在模擬應用中，需要獲得在不同的運轉負載下的鋰離子電池精確動態特性，助於準確的診斷動態電池模型狀態。常用的三種鋰離子電池模型為，電化學模型(Electrochemical Models, EM)、等效電路模型(Equivalent Circuit Models, EchM)和分數階模型 (Fractional Order Models, FOM)，因為EchM的計算效率較EM高，能在電池模擬實驗中常見EchM的使用。若要更精準的預測電池暫態變化及考量非理想因素，可由許多文獻中得到FOM優於EchM的結論，進而在電池管理系統中使用FOM準確地監測電池狀態。FOM特徵是以非電氣特性的恆相位元件及特定指數階的華寶元件替代EchM中的理想電容電感，本文將提出五種較常見的FOM，推導其在含有分數階恆相位元件的模型中的時域電池端電壓與充放電電流之關係式，獲得更為精確的電氣特性結果；並以此五種模型架構代入實驗數據中比較誤差量，最後使用五種最佳化演算法對此最佳模型找出最貼近電池特性的參數組合。

Compared with other kinds of batteries, lithium-ion batteries have the advantages of high energy density, wide temperature range, long cycle life, being eco-friendly, small and light and no memory effect, etc.. Thus, lithium-ion batteries are used in a wide range of applications nowadays. For example, improving power stability of grid energy storage systems, increasing the feasibility of the generalization of electric vehicles and hybrid vehicles by their high endurance and cycle life, and a variety of electronic products powered by lithium-ion batteries.
It is necessary to obtain precise dynamic characteristics of lithium-ion batteries under different operating states to model its status. The three commonly used lithium-ion battery models are electrochemical model (EM), equivalent circuit model (ECM) and fractional order model (FOM). Because the calculation efficiency of ECM is higher than that of EM, ECM is widely used in battery simulation experiments. To predict battery transient response and non-ideal factors better, lots of literatures derived the conclusion that FOM is more precise than ECM.

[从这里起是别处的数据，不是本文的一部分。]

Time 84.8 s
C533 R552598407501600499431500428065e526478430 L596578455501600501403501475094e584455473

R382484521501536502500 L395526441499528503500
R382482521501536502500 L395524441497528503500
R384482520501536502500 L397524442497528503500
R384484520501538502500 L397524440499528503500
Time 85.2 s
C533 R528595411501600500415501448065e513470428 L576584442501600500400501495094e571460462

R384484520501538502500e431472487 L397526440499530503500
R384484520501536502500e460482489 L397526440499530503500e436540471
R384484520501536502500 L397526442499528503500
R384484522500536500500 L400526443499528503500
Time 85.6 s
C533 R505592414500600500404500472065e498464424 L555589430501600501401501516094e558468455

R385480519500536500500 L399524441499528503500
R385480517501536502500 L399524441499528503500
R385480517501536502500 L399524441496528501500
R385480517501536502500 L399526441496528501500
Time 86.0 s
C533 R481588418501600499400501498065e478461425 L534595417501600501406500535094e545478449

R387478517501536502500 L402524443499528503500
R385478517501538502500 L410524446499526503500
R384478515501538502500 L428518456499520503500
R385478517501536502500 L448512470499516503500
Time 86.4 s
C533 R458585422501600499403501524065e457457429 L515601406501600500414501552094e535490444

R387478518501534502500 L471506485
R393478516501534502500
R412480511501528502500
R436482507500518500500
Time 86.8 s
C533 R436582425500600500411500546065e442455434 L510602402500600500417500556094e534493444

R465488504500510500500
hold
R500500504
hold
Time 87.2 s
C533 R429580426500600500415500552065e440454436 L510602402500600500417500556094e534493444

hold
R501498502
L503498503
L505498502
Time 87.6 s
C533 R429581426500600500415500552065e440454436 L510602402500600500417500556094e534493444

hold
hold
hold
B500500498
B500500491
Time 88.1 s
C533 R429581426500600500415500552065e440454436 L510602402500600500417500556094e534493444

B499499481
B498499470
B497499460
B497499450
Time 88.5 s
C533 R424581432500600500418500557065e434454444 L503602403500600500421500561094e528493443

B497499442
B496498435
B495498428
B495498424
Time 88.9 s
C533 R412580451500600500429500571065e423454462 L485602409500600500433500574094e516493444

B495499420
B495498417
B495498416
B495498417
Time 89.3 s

The characteristic of FOM is to replace capacitance and inductance in ECM with the non-electric constant phase element. This paper will deduce the relationship between the battery terminal voltage and the charging and discharging current of the five common FOMs. Then the results will be substituted into the experimental data to compare the error amount and verify whether the second-order FOM performs better. Finally, using five algorithms to find out which parameter set performs is closest to the battery characteristics.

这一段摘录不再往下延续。